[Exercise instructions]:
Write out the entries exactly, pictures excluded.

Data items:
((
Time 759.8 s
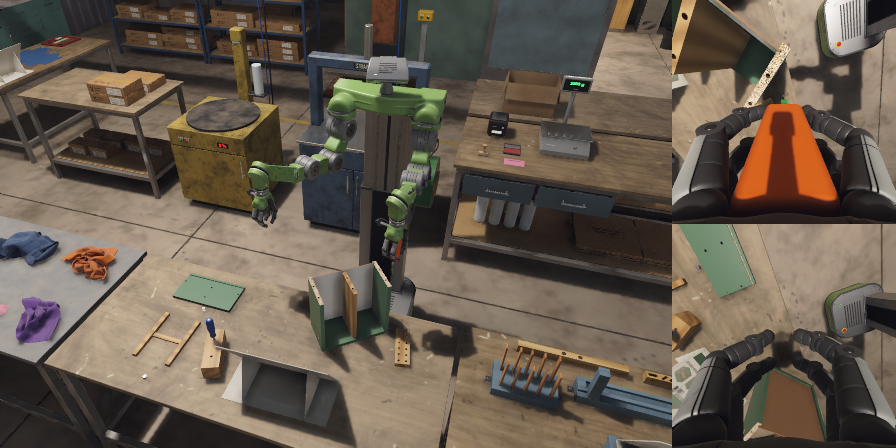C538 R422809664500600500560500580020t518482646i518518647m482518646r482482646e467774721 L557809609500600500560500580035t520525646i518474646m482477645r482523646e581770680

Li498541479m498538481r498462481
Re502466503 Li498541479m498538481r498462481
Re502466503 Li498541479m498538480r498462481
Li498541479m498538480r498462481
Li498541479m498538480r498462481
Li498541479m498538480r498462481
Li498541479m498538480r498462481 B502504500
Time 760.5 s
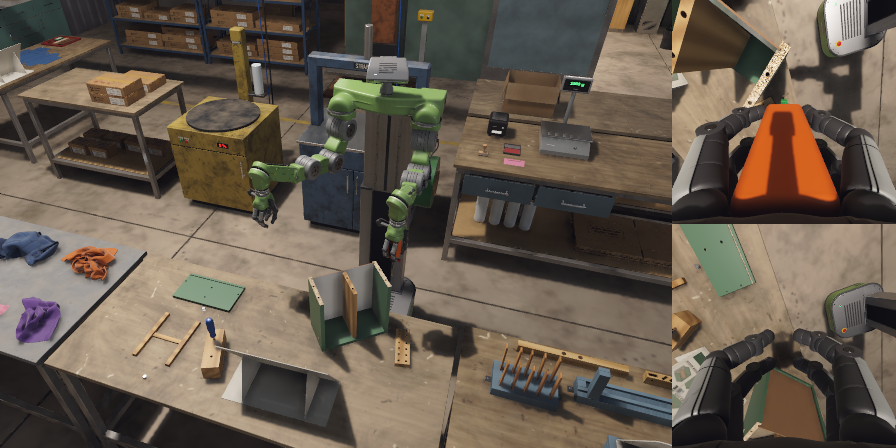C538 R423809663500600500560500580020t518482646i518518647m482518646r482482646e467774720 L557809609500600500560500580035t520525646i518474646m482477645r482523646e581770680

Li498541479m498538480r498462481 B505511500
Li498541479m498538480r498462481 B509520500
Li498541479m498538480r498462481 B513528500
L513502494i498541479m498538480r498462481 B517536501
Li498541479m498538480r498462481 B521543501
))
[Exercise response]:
Time 759.8 s
C538 R422809664500600500560500580020t518482646i518518647m482518646r482482646e467774721 L557809609500600500560500580035t520525646i518474646m482477645r482523646e581770680

Li498541479m498538481r498462481
Re502466503 Li498541479m498538481r498462481
Re502466503 Li498541479m498538480r498462481
Li498541479m498538480r498462481
Li498541479m498538480r498462481
Li498541479m498538480r498462481
Li498541479m498538480r498462481 B502504500
Time 760.5 s
C538 R423809663500600500560500580020t518482646i518518647m482518646r482482646e467774720 L557809609500600500560500580035t520525646i518474646m482477645r482523646e581770680

Li498541479m498538480r498462481 B505511500
Li498541479m498538480r498462481 B509520500
Li498541479m498538480r498462481 B513528500
L513502494i498541479m498538480r498462481 B517536501
Li498541479m498538480r498462481 B521543501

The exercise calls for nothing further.